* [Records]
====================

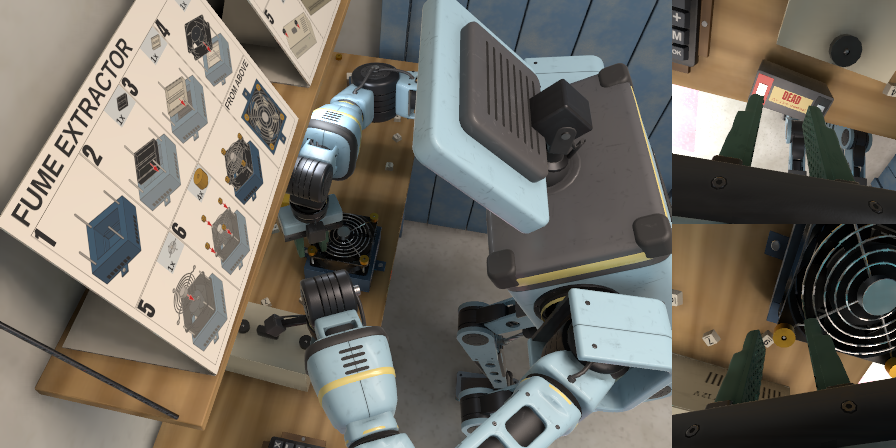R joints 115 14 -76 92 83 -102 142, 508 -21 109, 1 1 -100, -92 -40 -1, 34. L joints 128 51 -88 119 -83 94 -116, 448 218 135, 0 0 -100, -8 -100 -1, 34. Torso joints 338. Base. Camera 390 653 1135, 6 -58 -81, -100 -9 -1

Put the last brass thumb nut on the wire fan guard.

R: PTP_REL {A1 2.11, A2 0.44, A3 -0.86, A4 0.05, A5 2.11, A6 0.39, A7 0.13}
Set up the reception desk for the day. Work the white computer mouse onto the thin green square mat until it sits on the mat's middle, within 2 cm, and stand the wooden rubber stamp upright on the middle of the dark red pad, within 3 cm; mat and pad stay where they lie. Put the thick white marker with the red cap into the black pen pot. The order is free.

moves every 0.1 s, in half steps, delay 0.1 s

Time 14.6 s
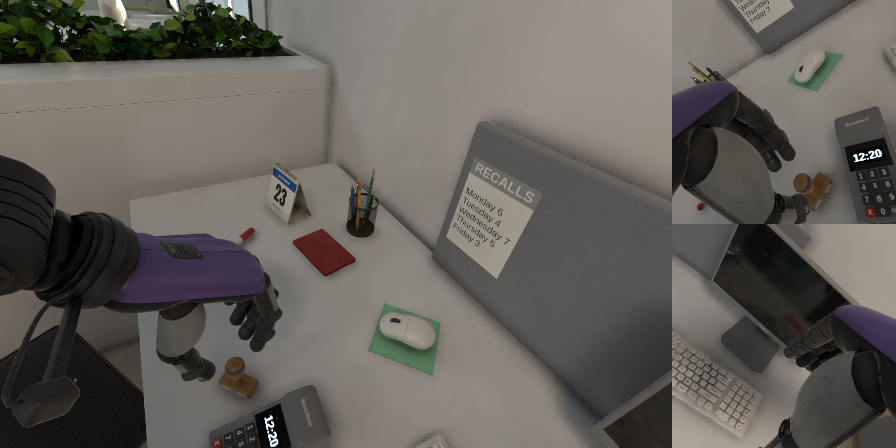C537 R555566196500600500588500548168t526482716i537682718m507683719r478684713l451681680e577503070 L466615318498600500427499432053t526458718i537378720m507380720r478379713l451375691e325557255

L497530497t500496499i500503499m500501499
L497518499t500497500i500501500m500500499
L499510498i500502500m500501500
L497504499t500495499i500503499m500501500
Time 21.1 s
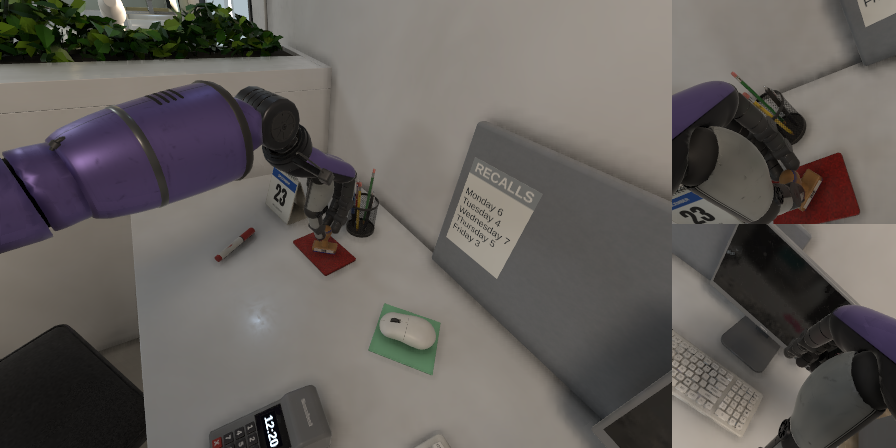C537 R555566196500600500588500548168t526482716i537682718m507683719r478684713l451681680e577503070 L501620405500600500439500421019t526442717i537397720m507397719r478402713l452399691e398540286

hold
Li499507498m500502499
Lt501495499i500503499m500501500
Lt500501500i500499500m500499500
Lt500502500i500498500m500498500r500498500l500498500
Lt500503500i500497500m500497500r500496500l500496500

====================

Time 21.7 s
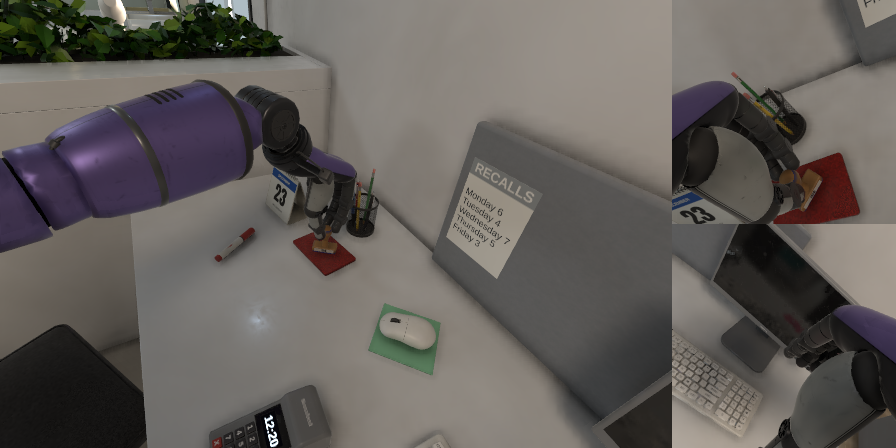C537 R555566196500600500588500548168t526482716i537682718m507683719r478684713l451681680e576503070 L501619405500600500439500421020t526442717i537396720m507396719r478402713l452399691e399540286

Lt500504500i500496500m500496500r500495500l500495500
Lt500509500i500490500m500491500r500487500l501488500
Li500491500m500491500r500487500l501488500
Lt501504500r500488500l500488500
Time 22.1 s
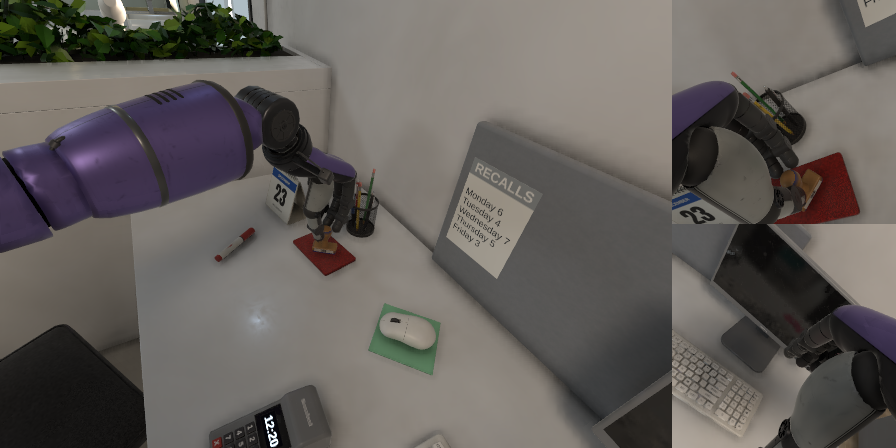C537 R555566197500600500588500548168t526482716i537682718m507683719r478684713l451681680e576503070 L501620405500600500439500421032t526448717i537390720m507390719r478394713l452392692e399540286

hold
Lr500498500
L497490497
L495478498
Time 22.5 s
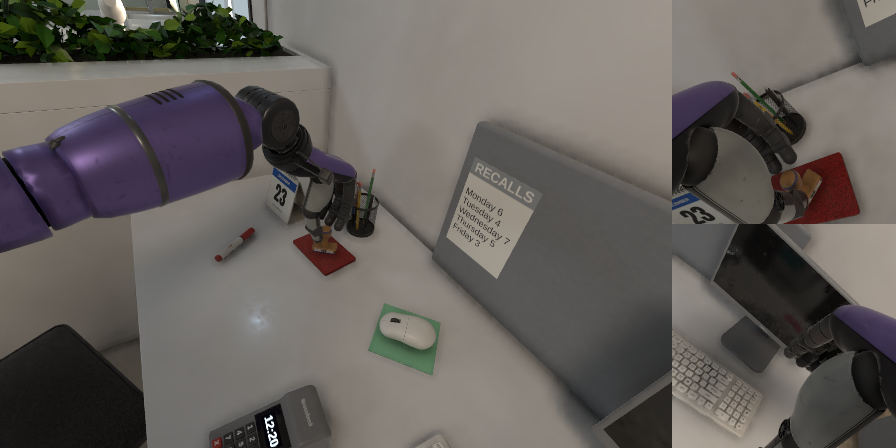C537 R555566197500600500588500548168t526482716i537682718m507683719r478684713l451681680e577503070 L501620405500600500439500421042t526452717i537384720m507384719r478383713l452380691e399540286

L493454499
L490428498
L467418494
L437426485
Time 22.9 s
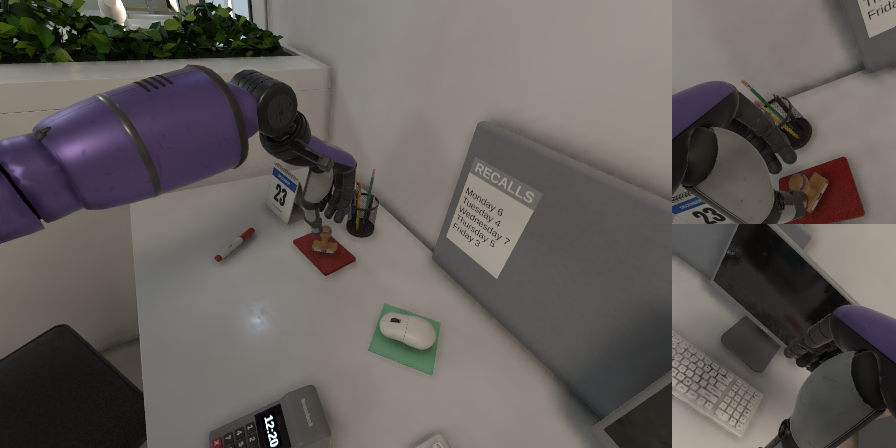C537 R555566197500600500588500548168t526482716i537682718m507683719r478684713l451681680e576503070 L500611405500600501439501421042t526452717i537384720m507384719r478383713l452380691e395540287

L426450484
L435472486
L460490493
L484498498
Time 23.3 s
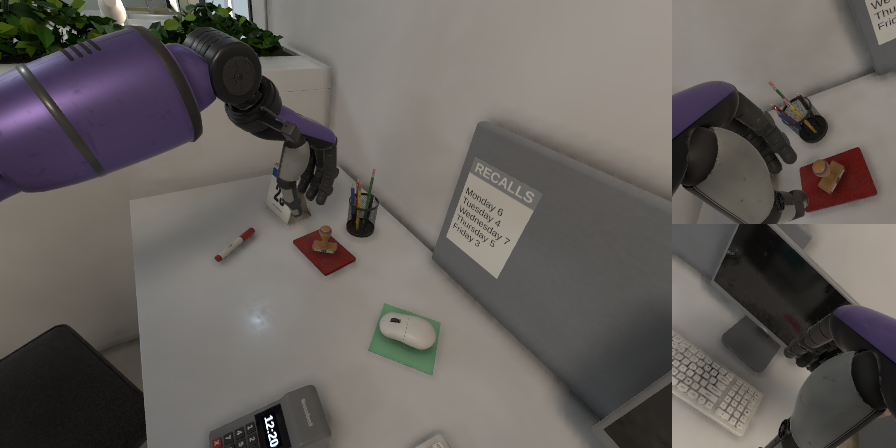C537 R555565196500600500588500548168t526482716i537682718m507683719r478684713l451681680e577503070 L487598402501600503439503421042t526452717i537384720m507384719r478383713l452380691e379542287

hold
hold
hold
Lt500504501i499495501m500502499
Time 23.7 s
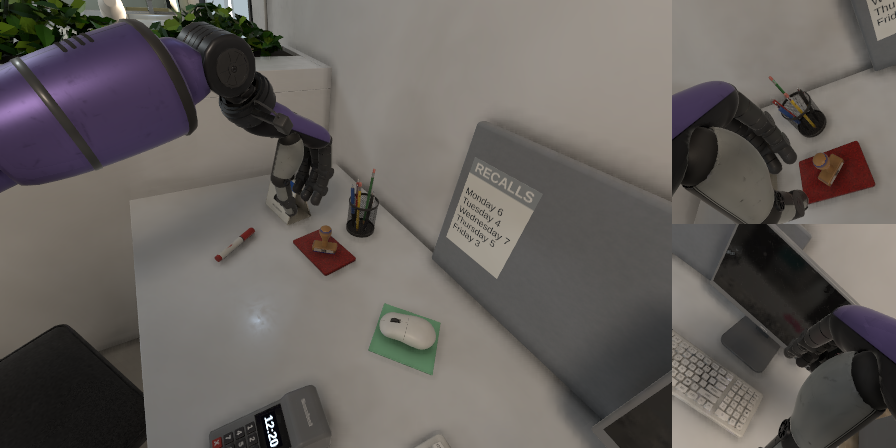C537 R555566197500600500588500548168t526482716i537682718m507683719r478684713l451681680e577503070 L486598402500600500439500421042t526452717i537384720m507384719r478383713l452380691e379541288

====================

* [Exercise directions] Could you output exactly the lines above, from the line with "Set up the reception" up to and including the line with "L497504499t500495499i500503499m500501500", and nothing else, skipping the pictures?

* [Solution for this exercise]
Set up the reception desk for the day. Work the white computer mouse onto the thin green square mat until it sits on the mat's middle, within 2 cm, and stand the wooden rubber stamp upright on the middle of the dark red pad, within 3 cm; mat and pad stay where they lie. Put the thick white marker with the red cap into the black pen pot. The order is free.

moves every 0.1 s, in half steps, delay 0.1 s

Time 14.6 s
C537 R555566196500600500588500548168t526482716i537682718m507683719r478684713l451681680e577503070 L466615318498600500427499432053t526458718i537378720m507380720r478379713l451375691e325557255

L497530497t500496499i500503499m500501499
L497518499t500497500i500501500m500500499
L499510498i500502500m500501500
L497504499t500495499i500503499m500501500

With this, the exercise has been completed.